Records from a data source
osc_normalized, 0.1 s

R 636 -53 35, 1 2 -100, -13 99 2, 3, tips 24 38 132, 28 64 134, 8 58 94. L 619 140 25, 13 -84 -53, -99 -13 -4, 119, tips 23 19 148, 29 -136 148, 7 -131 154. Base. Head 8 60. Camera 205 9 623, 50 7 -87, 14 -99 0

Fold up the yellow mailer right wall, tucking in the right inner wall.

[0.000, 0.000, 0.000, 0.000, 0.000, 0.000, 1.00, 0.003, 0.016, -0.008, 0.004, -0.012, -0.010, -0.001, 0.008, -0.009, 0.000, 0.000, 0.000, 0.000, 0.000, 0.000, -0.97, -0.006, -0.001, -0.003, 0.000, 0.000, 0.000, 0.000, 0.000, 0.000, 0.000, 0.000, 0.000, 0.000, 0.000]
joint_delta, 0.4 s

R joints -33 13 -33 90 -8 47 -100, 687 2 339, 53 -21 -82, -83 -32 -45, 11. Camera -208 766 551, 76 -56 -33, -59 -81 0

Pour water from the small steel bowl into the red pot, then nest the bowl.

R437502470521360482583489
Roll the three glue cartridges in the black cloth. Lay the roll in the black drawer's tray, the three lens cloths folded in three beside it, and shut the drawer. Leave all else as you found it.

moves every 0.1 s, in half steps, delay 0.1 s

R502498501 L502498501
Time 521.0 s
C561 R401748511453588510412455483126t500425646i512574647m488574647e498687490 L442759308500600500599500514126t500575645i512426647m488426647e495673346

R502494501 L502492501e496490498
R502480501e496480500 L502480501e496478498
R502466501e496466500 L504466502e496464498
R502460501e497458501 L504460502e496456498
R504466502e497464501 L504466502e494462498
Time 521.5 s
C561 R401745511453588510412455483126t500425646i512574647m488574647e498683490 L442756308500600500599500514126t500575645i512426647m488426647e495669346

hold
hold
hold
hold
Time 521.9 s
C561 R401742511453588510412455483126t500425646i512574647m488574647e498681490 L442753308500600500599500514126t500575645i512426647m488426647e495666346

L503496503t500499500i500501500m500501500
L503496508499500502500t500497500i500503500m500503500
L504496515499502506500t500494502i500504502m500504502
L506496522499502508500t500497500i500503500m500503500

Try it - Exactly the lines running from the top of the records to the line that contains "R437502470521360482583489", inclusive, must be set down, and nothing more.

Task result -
osc_normalized, 0.1 s

R 636 -53 35, 1 2 -100, -13 99 2, 3, tips 24 38 132, 28 64 134, 8 58 94. L 619 140 25, 13 -84 -53, -99 -13 -4, 119, tips 23 19 148, 29 -136 148, 7 -131 154. Base. Head 8 60. Camera 205 9 623, 50 7 -87, 14 -99 0

Fold up the yellow mailer right wall, tucking in the right inner wall.

[0.000, 0.000, 0.000, 0.000, 0.000, 0.000, 1.00, 0.003, 0.016, -0.008, 0.004, -0.012, -0.010, -0.001, 0.008, -0.009, 0.000, 0.000, 0.000, 0.000, 0.000, 0.000, -0.97, -0.006, -0.001, -0.003, 0.000, 0.000, 0.000, 0.000, 0.000, 0.000, 0.000, 0.000, 0.000, 0.000, 0.000]
joint_delta, 0.4 s

R joints -33 13 -33 90 -8 47 -100, 687 2 339, 53 -21 -82, -83 -32 -45, 11. Camera -208 766 551, 76 -56 -33, -59 -81 0

Pour water from the small steel bowl into the red pot, then nest the bowl.

R437502470521360482583489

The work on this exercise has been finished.